ACAV100M: Automatic Curation of Large-Scale Datasets for Audio-Visual Video Representation Learning. In ICCV, 2021.

Overview

ACAV100M: Automatic Curation of Large-Scale Datasets for Audio-Visual Video Representation Learning

This repository contains the code for our ICCV 2021 paper:

ACAV100M: Automatic Curation of Large-Scale Datasets for Audio-Visual Video Representation Learning
Sangho Lee*, Jiwan Chung*, Youngjae Yu, Gunhee Kim, Thomas Breuel, Gal Chechik, Yale Song (*: equal contribution)
[paper]

@inproceedings{lee2021acav100m,
    title="{ACAV100M: Automatic Curation of Large-Scale Datasets for Audio-Visual Video Representation Learning}",
    author={Sangho Lee and Jiwan Chung and Youngjae Yu and Gunhee Kim and Thomas Breuel and Gal Chechik and Yale Song},
    booktitle={ICCV},
    year=2021
}

System Requirements

  • Python >= 3.8.5
  • FFMpeg 4.3.1

Installation

  1. Install PyTorch 1.6.0, torchvision 0.7.0 and torchaudio 0.6.0 for your environment. Follow the instructions in HERE.

  2. Install the other required packages.

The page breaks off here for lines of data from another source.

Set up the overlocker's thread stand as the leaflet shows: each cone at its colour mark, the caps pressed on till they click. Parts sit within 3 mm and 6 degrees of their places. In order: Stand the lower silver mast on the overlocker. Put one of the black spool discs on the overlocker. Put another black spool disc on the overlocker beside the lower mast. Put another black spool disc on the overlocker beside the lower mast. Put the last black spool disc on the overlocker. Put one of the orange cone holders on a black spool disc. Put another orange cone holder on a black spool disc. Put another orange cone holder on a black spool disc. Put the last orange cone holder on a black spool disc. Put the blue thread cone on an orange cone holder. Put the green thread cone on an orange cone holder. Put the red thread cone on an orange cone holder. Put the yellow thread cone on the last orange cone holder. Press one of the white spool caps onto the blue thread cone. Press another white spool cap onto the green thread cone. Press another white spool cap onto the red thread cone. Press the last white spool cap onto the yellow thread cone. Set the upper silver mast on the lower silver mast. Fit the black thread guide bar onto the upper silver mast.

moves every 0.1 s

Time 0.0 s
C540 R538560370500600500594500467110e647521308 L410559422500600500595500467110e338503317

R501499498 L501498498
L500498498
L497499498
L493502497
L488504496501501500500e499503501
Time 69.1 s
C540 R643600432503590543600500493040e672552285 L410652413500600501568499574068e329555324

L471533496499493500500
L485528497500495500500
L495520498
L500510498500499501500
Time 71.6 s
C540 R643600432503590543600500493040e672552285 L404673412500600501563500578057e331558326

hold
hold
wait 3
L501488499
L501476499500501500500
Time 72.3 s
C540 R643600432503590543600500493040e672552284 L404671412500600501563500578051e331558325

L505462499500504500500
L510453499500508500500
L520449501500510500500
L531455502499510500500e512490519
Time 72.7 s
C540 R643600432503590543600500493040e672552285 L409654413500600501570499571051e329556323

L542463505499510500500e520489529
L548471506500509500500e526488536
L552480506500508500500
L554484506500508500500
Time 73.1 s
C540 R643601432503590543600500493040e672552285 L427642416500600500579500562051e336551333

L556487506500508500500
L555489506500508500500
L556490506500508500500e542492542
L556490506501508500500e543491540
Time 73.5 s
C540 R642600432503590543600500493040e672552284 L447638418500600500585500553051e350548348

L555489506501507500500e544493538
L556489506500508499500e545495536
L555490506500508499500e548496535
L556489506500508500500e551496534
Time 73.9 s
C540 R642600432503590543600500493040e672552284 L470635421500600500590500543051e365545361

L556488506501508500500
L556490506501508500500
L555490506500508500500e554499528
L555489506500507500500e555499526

pip install -r requirements.txt
python -m nltk.downloader 'punkt'
pip install detectron2 -f https://dl.fbaipublicfiles.com/detectron2/wheels/<cuda version>/torch1.6/index.html
pip install git+https://github.com/jiwanchung/slowfast
pip install torch-scatter==2.0.5 -f https://pytorch-geometric.com/whl/torch-1.6.0+<cuda version>.html

e.g. Replace <cuda version> with cu102 for CUDA 10.2.

Input File Structure

  1. Create the data directory
mkdir data
  1. Prepare the input file.

data/metadata.tsv should be structured as follows. We provide an example input file in examples/metadata.tsv

YOUTUBE_ID\t{"LatestDAFeature": {"Title": TITLE, "Description": DESCRIPTION, "YouTubeCategory": YOUTUBE_CATEGORY, "VideoLength": VIDEO_LENGTH}, "MediaVersionList": [{"Duration": DURATION}]}

Data Curation Pipeline

One-Liner

bash ./run.sh

To enable GPU computation, modify the CUDA_VISIBLE_DEVICES environment variable accordingly. For example, run the above command as export CUDA_VISIBLE_DEVICES=2,3; bash ./run.sh.

Step-by-Step

  1. Filter the videos with metadata.
bash ./metadata_filtering/code/run.sh

The above command will build the data/filtered.tsv file.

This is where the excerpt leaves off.